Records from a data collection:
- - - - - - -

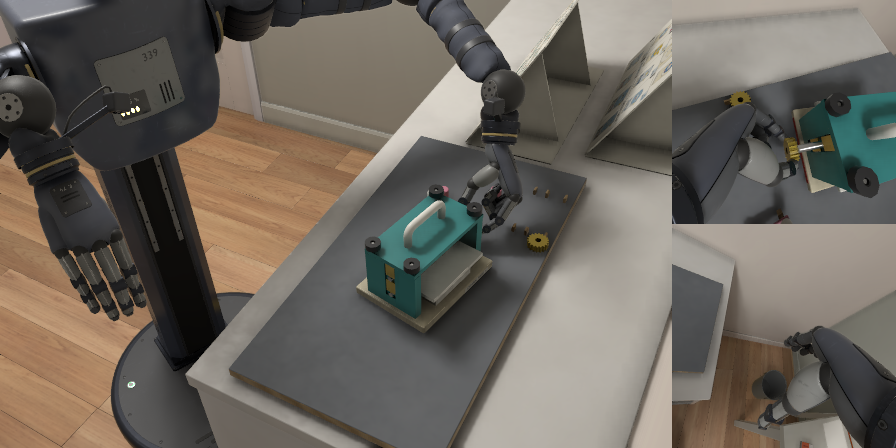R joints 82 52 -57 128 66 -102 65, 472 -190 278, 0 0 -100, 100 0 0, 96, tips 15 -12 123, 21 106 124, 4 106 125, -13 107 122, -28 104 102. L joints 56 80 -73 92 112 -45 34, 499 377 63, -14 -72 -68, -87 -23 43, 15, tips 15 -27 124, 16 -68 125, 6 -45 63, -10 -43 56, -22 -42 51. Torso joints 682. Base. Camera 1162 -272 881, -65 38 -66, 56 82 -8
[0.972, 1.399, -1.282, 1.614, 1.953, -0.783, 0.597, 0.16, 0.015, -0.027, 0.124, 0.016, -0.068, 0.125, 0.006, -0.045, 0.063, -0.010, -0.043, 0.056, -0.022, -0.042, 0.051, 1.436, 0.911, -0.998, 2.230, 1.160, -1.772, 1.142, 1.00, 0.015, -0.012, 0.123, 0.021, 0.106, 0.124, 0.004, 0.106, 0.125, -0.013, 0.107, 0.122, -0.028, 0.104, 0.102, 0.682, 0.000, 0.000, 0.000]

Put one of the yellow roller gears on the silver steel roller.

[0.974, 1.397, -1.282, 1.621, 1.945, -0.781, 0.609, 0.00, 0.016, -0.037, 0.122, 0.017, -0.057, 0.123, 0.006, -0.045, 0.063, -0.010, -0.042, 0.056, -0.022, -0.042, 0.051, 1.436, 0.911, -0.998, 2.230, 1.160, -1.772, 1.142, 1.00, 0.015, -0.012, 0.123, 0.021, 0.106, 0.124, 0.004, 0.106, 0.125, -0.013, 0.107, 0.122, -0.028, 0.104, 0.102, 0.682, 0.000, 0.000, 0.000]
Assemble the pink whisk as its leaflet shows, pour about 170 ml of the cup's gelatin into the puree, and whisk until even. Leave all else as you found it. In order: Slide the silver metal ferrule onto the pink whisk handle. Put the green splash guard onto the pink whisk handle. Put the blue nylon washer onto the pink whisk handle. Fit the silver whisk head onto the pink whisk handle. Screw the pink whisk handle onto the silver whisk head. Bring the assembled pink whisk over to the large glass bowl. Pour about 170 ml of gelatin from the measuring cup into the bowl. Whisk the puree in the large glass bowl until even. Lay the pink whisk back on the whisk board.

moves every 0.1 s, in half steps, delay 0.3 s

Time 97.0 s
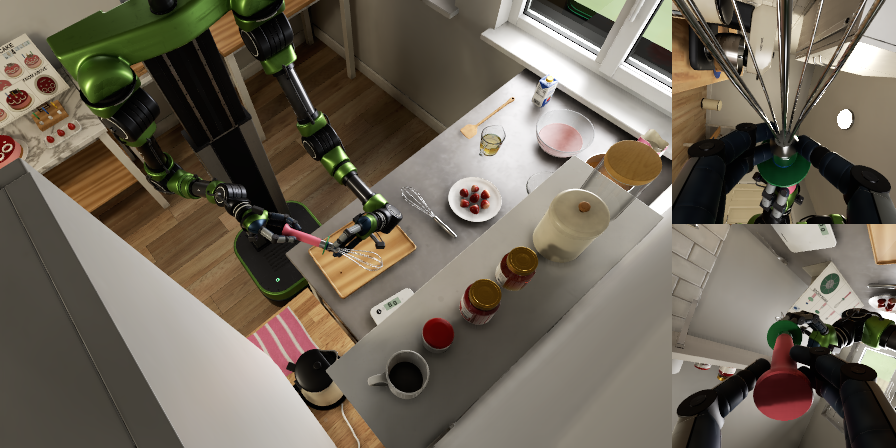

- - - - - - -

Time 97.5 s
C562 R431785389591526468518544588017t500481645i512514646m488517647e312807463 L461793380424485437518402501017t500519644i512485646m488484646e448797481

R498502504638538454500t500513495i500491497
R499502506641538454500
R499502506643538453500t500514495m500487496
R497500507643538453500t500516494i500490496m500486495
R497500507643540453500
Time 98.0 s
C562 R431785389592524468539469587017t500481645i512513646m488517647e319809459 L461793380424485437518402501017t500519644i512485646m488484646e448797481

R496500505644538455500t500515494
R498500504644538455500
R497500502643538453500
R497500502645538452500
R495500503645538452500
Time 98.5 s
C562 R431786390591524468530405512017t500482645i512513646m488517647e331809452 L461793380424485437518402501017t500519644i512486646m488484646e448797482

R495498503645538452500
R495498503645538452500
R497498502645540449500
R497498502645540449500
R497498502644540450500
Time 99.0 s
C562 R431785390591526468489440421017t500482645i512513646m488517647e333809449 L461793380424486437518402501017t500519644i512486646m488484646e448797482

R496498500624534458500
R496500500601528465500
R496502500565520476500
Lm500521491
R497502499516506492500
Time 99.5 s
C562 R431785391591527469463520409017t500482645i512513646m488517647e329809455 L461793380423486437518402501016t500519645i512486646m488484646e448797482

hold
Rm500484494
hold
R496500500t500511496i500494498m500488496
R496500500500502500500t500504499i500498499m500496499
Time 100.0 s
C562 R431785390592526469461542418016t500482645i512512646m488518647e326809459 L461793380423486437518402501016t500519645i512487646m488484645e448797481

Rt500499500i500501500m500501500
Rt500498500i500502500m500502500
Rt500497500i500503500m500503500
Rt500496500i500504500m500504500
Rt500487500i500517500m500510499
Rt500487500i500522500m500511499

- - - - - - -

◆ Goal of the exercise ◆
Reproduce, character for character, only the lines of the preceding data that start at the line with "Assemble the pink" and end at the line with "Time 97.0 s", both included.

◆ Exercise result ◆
Assemble the pink whisk as its leaflet shows, pour about 170 ml of the cup's gelatin into the puree, and whisk until even. Leave all else as you found it. In order: Slide the silver metal ferrule onto the pink whisk handle. Put the green splash guard onto the pink whisk handle. Put the blue nylon washer onto the pink whisk handle. Fit the silver whisk head onto the pink whisk handle. Screw the pink whisk handle onto the silver whisk head. Bring the assembled pink whisk over to the large glass bowl. Pour about 170 ml of gelatin from the measuring cup into the bowl. Whisk the puree in the large glass bowl until even. Lay the pink whisk back on the whisk board.

moves every 0.1 s, in half steps, delay 0.3 s

Time 97.0 s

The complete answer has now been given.